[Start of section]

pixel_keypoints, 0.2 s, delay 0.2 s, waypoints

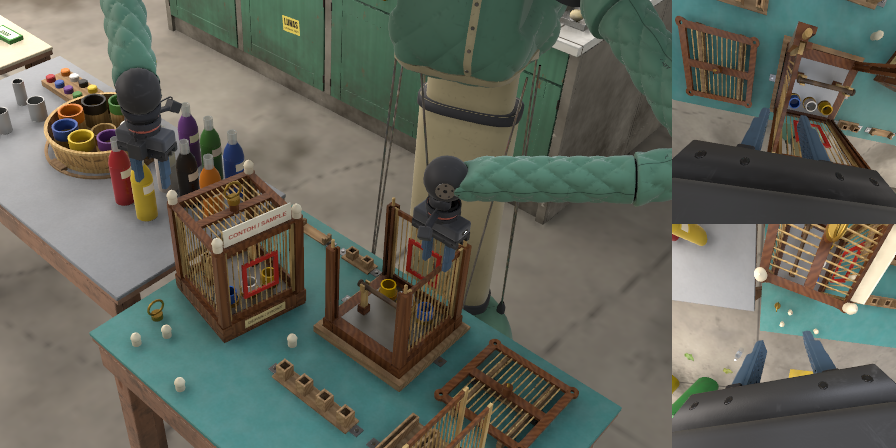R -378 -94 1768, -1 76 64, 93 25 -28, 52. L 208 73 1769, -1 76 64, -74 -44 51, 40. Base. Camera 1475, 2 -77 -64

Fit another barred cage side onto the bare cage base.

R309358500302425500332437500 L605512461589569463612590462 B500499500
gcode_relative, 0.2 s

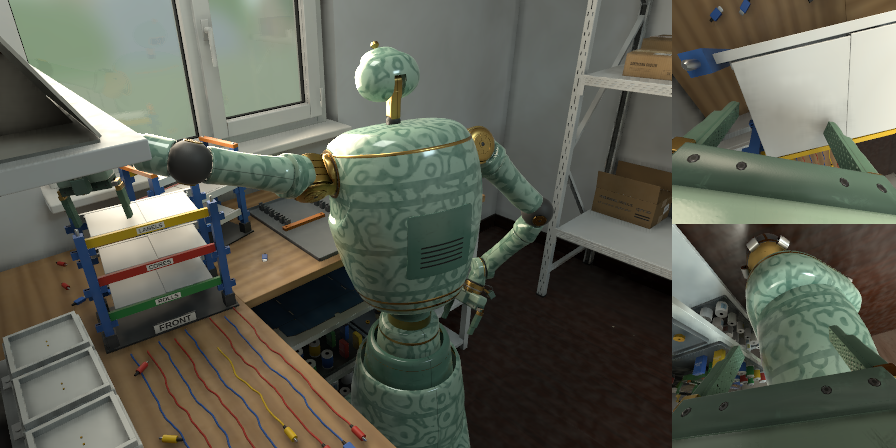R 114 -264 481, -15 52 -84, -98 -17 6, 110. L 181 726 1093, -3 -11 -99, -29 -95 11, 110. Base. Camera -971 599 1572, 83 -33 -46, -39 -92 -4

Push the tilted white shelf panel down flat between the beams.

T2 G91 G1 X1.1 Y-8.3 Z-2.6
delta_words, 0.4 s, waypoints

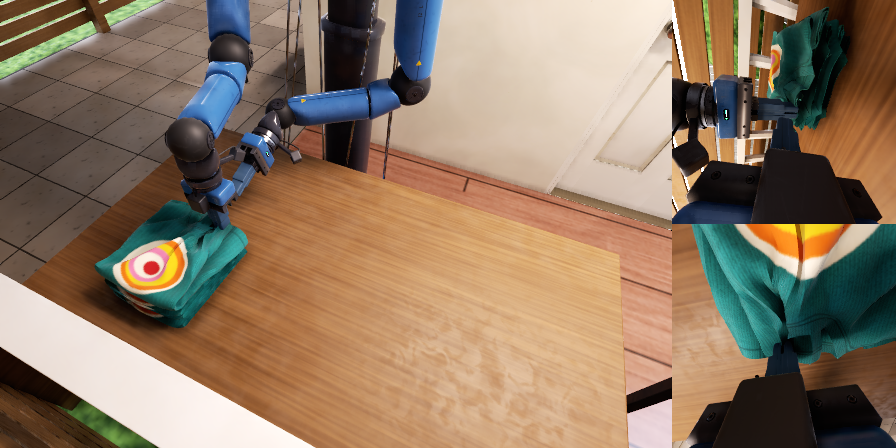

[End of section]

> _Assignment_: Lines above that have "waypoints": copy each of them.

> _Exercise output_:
pixel_keypoints, 0.2 s, delay 0.2 s, waypoints
delta_words, 0.4 s, waypoints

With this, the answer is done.